Tag Archives: Boy Scouts

Susan Speaks: The Mountain, Conquered


Week 32. And I can say I did it. The mountain is conquered.

This year, I didn’t just take my Venturing Crew out to summer camp. Nope. We went full-octane: to the mountain. The mountain in West Virginia, in fact. The mountain where the Summit Bechtel Reserve has been built.

Half-healed, I set foot on one of the BSA’s high adventure bases… and almost let it beat me.

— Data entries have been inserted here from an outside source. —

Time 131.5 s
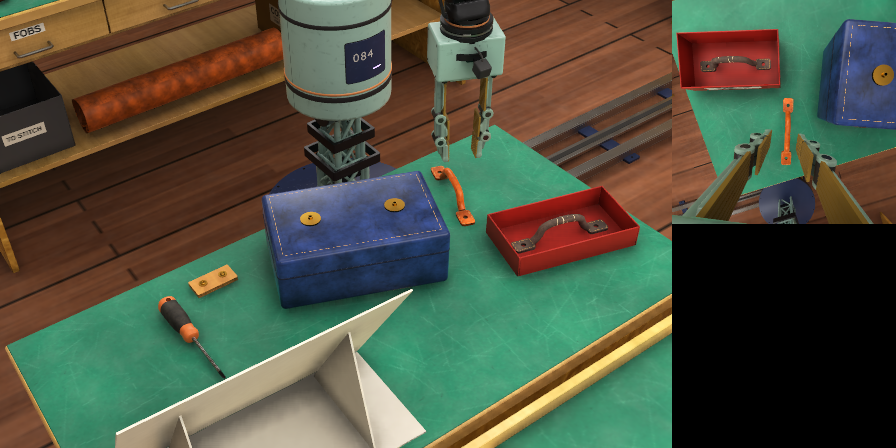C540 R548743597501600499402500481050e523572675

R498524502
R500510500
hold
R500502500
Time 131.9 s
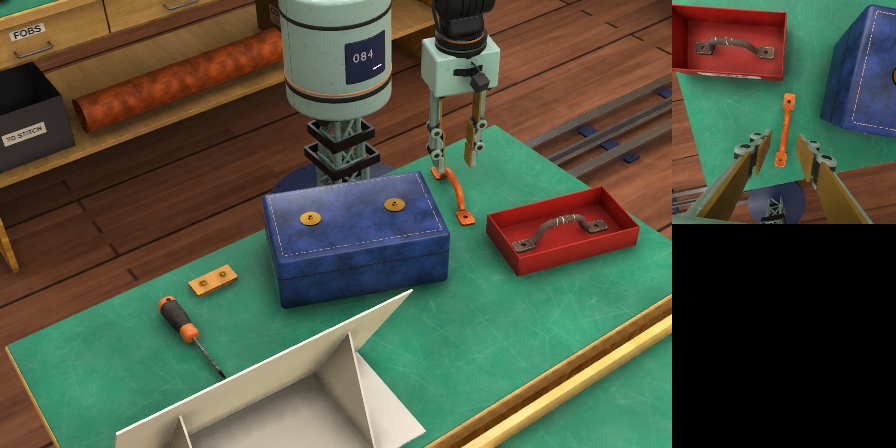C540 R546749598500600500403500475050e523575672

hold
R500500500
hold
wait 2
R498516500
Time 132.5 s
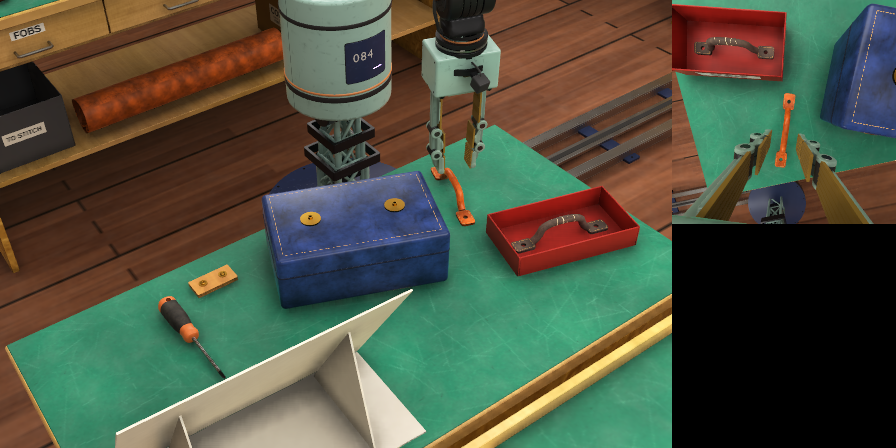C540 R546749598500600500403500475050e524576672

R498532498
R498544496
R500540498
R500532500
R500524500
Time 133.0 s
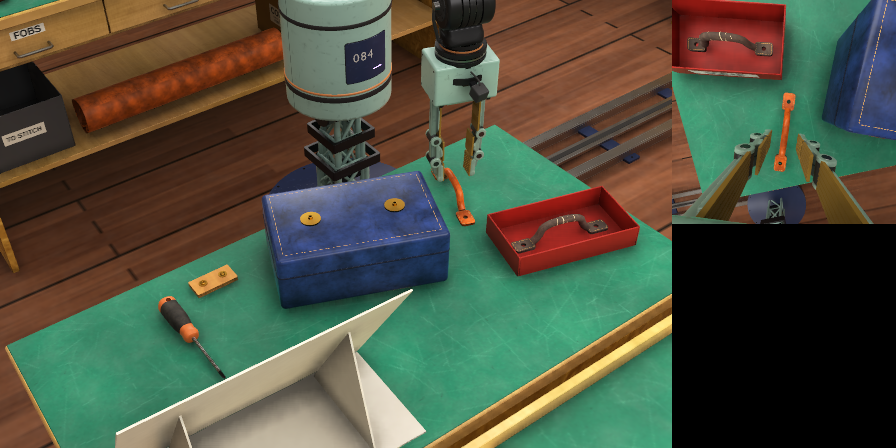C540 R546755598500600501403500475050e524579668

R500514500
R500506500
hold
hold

I blame it on a couple of things. We got into camp and it was hot. We were rushed to set up our tents — the tents were up, but the cots were not, and the tents themselves had the windows shut, so they were furnaces — and then join the orientation tour. We saw lots of statues of donors but didn’t get enough information about what activities were open and where things were. Since we were largely relying on the boy, who had been at the 2013 Jamboree, to know where to go, that wasn’t good.

It was rush, rush, rush, and then we were back at the campsite and heading up to the dining tent. It was a fifteen-minute walk, so I’d say it was about three-quarters of a mile. Shorter if you ignored the switchbacks, but between the constant yells to stay on the paths and how steep the grassy areas were, the long way was the best way.

My crew, not thinking, walked at their usual pace.

At my best, I walk slowly. But between the heat, being rushed around, and frankly being overwhelmed by a totally unfamiliar situation — the first time that had happened since the accident, despite the crazy adventures I’ve had over the past 32 weeks — I was walking even more slowly.

And they didn’t notice.

They went into the dining hall before I was near the top of the path. I tried following them in.

To commemorate the first night, a DJ was playing. People were everywhere. I changed my glasses, but I still couldn’t see. Couldn’t see how the room was set up. Couldn’t see my people. Heck, I couldn’t make out much of anything, just the tables directly in front of me.

I tried texting my Crew. They didn’t understand. I got more scared and frustrated.

I fled, intending to grab my stuff and my car keys and really flee.

The mountain began crowing its win.

My guys and girls came and got me. We worked it out. And for the rest of the week, they kept an eye on me. They’d turn around and make sure I was close enough. They’d tell each other to stop and wait. Sometimes, they’d just stop on their own. They rallied, and they helped, and they made sure we sat near doors and that I always knew where things were.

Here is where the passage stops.